In response to the above observation, I would point out that just because a society has a need to solve a problem it doesn't automatically follow that it will be lucky enough to hit upon a viable option to do so. The options avaiable to one society may be closed to another.
Posted by: wjd123 | January 11, 2008 at 02:36 PM
So true, so true.
Some good examples can be found in Jared Diamonds "Collapse", for instance. The Easter Islanders did not find a way to solve their problems of property rights regime to their trees, and the Norse Greenlanders failed to find a way to direct their resources into activities that could have saved their society. And their problems where clearly institutional in nature.

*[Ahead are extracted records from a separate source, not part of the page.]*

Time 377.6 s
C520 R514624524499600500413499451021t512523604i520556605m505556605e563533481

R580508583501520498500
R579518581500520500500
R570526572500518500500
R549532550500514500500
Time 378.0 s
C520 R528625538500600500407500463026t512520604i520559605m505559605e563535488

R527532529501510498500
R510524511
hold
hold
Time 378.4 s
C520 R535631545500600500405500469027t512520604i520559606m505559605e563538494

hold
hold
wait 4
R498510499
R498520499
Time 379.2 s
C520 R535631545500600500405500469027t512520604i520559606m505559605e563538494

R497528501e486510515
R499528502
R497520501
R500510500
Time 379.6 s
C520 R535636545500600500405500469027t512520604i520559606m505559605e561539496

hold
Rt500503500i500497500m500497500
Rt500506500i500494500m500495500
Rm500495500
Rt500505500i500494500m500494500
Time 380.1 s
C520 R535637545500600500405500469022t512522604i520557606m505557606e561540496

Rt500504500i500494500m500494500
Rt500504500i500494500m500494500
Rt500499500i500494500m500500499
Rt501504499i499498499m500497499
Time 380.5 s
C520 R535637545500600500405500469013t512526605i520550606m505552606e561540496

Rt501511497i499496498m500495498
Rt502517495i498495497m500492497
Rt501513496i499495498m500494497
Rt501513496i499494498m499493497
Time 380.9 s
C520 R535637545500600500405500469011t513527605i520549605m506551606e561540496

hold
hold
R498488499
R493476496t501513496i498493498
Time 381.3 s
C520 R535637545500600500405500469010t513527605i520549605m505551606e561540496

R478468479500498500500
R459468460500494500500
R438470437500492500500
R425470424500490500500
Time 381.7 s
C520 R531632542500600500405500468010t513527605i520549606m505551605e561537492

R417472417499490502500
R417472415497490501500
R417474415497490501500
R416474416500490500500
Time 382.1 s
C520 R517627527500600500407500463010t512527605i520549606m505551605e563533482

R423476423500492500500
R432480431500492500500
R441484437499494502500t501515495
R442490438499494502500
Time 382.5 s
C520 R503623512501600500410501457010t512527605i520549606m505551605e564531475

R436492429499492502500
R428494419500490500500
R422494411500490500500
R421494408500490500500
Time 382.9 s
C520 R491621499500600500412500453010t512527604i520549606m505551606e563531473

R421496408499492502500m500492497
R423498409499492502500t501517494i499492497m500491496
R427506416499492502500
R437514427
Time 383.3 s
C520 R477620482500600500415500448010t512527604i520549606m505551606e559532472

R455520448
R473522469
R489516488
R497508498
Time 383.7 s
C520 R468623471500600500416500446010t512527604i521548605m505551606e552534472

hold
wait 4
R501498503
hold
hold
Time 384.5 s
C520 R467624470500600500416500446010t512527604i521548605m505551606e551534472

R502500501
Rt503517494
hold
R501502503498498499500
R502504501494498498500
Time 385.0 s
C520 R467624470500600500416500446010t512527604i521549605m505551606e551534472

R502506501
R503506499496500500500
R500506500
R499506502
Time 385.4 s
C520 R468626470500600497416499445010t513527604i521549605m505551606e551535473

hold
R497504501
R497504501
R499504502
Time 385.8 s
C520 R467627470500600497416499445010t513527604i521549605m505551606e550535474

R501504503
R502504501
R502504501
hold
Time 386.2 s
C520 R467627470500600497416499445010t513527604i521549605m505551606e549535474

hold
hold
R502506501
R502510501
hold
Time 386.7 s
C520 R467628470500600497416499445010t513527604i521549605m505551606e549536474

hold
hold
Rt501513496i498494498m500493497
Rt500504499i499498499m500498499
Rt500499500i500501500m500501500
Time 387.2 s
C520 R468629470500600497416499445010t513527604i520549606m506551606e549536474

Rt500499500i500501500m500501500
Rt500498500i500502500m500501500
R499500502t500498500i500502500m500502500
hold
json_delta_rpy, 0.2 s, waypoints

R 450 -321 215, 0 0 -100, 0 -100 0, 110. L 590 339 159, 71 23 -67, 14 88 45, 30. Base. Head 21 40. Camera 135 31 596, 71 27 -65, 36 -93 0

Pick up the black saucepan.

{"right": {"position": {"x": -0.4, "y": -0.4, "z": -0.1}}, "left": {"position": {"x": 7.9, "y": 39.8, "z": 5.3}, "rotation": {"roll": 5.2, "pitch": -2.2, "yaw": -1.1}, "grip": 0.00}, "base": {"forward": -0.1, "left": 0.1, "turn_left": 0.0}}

Posted by: Tord Steiro | January 20, 2008 at 08:32 PM
Wow, you have a very lively discussion on your blog! I may havesomething to chip in too for economists (students or researchers): I have just added an Economics Reference List to my economics blog (http://crisismaven.wordpress.com/references/) with economic and statistical data series, history, bibliographies etc. for students & researchers, probably the most comprehensive on the Internet. Currently over 200 meta sources, it will soon grow to over a thousand. Check it out and if you miss something, feel free to leave a comment. As for wage inequality: this should be a natural process of differentiation according to skill. As long as markets were protected, wages might, just as the price of grain, been different than when they would have to compete, but that is a natural process. Build awall around Caifornia or Vermont and you similar effects before and after you tear it down again.